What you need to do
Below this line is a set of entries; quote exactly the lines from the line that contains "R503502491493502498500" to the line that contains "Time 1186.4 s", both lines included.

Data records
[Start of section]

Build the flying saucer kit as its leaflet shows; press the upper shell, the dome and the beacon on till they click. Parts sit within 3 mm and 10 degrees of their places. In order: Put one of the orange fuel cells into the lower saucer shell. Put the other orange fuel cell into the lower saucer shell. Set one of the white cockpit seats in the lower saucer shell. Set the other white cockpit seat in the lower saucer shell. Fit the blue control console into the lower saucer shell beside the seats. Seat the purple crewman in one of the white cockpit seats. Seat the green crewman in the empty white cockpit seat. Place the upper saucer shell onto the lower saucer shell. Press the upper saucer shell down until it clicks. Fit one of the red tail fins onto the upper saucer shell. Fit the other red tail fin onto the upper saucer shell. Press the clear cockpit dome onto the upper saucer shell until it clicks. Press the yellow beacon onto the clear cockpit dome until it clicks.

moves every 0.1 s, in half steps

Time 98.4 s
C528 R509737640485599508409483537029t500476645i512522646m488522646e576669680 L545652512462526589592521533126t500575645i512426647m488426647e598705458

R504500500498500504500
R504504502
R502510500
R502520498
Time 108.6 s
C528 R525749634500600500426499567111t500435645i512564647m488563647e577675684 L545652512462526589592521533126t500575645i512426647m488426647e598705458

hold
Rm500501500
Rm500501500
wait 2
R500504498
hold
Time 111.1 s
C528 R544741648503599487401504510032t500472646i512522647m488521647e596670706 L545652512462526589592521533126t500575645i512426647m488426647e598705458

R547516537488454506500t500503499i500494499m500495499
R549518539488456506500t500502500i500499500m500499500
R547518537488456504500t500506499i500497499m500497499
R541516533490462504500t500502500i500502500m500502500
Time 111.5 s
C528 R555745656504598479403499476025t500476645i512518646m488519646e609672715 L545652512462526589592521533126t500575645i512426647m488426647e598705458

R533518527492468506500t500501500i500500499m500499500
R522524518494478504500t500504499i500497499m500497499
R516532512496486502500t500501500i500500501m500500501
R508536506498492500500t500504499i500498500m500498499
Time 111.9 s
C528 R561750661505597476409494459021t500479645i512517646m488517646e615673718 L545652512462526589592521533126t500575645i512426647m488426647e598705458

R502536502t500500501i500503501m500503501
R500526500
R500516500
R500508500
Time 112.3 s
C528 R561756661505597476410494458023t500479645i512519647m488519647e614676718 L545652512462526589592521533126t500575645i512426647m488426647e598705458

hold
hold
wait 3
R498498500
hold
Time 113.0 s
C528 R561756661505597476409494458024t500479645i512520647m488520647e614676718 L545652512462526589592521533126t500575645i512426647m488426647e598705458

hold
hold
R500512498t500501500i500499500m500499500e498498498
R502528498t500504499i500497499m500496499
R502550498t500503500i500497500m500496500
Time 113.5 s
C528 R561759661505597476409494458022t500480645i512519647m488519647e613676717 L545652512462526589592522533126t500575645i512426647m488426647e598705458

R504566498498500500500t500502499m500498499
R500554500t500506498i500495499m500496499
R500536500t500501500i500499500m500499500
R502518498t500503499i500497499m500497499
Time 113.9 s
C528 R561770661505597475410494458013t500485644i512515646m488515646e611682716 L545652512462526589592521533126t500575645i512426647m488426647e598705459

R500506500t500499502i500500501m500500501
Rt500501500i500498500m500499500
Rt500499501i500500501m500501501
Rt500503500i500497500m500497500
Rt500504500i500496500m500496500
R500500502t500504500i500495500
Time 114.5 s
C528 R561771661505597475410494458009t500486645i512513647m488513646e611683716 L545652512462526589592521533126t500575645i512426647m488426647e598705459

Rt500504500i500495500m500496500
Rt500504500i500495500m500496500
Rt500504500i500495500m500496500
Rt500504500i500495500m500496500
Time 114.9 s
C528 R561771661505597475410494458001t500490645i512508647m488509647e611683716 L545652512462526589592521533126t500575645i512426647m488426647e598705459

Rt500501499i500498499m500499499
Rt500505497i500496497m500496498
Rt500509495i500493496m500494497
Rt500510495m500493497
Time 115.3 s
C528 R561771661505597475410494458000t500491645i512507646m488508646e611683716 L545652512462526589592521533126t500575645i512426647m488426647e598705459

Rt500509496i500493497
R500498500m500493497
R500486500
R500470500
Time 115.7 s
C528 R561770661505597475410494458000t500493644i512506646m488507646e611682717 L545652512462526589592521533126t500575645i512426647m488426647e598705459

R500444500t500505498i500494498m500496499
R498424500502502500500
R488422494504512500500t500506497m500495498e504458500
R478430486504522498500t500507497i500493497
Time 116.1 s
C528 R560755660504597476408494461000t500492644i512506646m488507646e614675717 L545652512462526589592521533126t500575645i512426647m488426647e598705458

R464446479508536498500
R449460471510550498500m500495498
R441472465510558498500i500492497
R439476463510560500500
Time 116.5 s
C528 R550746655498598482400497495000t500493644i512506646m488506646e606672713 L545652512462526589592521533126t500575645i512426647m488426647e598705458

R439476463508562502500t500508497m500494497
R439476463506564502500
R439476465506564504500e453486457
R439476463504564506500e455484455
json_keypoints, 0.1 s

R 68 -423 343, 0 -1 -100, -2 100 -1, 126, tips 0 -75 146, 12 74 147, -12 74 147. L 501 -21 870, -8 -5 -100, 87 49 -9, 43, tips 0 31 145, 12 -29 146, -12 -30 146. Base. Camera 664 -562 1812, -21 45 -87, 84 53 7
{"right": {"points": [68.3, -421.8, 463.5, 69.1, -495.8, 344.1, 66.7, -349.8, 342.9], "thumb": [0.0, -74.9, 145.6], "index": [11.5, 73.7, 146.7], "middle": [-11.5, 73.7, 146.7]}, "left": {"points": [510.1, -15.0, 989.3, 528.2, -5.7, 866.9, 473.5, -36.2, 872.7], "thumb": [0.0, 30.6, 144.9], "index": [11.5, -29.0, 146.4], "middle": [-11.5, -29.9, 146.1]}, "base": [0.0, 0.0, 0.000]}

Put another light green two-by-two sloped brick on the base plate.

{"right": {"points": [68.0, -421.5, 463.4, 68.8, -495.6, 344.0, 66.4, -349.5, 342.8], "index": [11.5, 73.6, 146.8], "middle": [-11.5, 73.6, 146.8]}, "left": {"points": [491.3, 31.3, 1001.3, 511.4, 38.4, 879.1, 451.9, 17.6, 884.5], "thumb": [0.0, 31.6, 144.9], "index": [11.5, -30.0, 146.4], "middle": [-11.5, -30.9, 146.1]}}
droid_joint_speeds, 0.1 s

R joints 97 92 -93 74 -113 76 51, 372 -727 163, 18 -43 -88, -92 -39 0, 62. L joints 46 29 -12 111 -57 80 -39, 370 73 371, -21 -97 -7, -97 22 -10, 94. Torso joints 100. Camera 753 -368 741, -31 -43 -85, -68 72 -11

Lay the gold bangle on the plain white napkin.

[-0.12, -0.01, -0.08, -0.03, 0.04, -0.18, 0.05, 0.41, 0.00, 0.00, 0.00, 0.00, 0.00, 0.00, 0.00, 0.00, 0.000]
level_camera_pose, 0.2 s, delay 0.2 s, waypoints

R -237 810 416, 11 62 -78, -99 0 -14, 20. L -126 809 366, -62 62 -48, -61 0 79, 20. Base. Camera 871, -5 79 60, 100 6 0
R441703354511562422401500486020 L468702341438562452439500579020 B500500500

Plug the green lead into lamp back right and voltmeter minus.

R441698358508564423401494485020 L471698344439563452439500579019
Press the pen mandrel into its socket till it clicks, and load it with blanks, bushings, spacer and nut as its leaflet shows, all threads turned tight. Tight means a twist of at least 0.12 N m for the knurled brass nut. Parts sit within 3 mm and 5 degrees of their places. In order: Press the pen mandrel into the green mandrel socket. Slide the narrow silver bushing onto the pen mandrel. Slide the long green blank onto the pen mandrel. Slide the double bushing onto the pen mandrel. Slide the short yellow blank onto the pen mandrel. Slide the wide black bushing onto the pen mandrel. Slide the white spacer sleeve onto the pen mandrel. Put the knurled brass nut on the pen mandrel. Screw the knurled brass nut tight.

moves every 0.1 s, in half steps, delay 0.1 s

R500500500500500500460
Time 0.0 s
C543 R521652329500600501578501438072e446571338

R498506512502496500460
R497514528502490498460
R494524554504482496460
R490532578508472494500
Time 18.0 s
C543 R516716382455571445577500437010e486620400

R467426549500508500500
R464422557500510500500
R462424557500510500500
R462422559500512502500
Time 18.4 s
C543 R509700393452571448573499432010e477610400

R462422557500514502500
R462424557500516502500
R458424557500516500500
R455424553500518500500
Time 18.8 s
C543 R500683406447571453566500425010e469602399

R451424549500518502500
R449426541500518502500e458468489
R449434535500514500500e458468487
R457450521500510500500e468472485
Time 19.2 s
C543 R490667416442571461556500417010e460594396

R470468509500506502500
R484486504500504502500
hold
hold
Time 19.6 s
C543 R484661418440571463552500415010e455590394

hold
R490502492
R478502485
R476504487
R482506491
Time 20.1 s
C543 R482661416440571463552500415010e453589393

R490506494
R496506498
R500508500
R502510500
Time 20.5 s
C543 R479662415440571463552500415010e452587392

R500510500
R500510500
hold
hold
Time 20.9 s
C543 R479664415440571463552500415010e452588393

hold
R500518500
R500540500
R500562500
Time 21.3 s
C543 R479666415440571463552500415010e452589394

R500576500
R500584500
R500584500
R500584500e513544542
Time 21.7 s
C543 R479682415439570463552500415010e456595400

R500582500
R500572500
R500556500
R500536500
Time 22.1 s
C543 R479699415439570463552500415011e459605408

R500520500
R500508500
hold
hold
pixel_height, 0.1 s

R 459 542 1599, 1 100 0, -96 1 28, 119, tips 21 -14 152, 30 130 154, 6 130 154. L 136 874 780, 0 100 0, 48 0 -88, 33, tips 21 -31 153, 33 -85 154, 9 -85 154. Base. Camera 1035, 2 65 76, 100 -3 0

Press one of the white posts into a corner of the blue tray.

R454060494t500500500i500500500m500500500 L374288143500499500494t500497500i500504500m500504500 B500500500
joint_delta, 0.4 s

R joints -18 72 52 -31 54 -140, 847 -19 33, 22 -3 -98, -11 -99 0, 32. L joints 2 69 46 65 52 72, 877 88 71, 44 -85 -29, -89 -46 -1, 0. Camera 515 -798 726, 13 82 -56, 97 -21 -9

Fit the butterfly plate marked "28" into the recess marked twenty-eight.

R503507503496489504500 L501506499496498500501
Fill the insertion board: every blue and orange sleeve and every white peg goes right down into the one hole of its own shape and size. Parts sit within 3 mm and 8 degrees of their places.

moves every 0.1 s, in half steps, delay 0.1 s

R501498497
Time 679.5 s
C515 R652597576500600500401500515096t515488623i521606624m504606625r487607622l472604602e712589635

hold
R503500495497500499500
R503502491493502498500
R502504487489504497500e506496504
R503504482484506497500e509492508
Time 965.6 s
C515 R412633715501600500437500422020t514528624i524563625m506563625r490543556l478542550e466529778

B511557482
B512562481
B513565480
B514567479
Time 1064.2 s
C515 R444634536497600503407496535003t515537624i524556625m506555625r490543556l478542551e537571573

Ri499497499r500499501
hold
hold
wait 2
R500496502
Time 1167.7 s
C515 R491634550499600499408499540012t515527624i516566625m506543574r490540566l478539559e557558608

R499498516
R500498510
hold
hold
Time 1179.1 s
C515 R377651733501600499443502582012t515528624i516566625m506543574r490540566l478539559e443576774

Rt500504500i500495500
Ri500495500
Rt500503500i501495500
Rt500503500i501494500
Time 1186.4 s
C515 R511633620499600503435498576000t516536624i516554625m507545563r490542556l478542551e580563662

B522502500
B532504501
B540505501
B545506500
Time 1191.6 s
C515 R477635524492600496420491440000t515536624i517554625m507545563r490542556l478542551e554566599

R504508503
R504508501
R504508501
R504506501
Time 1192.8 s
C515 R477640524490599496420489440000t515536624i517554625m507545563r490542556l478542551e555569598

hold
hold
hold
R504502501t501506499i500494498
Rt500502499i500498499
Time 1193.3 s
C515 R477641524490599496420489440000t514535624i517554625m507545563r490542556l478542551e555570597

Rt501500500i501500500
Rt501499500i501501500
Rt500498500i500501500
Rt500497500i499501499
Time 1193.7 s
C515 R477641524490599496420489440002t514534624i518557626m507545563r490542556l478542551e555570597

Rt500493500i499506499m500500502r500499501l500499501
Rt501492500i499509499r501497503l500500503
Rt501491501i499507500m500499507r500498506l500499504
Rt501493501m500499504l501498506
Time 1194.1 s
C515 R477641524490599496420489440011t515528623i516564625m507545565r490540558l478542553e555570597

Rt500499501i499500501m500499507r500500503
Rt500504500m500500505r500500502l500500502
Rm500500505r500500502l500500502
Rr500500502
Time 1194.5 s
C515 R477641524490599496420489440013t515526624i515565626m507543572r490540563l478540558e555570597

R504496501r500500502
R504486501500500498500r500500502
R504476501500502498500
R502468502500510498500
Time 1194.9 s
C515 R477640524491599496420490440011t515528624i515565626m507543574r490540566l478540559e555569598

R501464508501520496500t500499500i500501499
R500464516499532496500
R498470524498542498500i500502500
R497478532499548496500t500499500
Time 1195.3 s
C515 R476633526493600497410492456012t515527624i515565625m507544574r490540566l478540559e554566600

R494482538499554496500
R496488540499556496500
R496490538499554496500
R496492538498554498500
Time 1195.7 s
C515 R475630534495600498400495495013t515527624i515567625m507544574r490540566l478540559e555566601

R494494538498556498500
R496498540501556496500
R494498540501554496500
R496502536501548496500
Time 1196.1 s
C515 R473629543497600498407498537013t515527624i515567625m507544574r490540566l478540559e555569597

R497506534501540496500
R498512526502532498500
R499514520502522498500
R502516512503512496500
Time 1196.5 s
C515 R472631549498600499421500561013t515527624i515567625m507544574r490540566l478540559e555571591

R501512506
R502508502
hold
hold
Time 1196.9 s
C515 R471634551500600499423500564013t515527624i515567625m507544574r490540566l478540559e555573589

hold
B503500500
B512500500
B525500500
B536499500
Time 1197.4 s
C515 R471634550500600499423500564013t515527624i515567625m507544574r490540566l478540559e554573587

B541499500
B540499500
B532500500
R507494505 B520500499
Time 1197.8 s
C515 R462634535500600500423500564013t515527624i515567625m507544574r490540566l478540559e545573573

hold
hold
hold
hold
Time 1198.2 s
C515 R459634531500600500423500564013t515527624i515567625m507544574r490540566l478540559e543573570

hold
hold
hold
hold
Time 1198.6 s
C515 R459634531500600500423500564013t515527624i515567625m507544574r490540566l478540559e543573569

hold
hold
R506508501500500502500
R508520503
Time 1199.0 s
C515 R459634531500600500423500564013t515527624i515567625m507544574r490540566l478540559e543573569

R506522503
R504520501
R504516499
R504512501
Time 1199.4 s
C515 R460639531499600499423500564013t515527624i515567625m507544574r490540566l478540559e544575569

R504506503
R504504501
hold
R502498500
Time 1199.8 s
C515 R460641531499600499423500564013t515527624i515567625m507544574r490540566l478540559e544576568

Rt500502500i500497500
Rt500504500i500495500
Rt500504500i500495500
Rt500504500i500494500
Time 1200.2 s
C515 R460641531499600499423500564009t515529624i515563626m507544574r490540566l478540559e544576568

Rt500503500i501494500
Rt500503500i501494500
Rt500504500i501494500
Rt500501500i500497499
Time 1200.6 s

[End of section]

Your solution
R503502491493502498500
R502504487489504497500e506496504
R503504482484506497500e509492508
Time 965.6 s
C515 R412633715501600500437500422020t514528624i524563625m506563625r490543556l478542550e466529778

B511557482
B512562481
B513565480
B514567479
Time 1064.2 s
C515 R444634536497600503407496535003t515537624i524556625m506555625r490543556l478542551e537571573

Ri499497499r500499501
hold
hold
wait 2
R500496502
Time 1167.7 s
C515 R491634550499600499408499540012t515527624i516566625m506543574r490540566l478539559e557558608

R499498516
R500498510
hold
hold
Time 1179.1 s
C515 R377651733501600499443502582012t515528624i516566625m506543574r490540566l478539559e443576774

Rt500504500i500495500
Ri500495500
Rt500503500i501495500
Rt500503500i501494500
Time 1186.4 s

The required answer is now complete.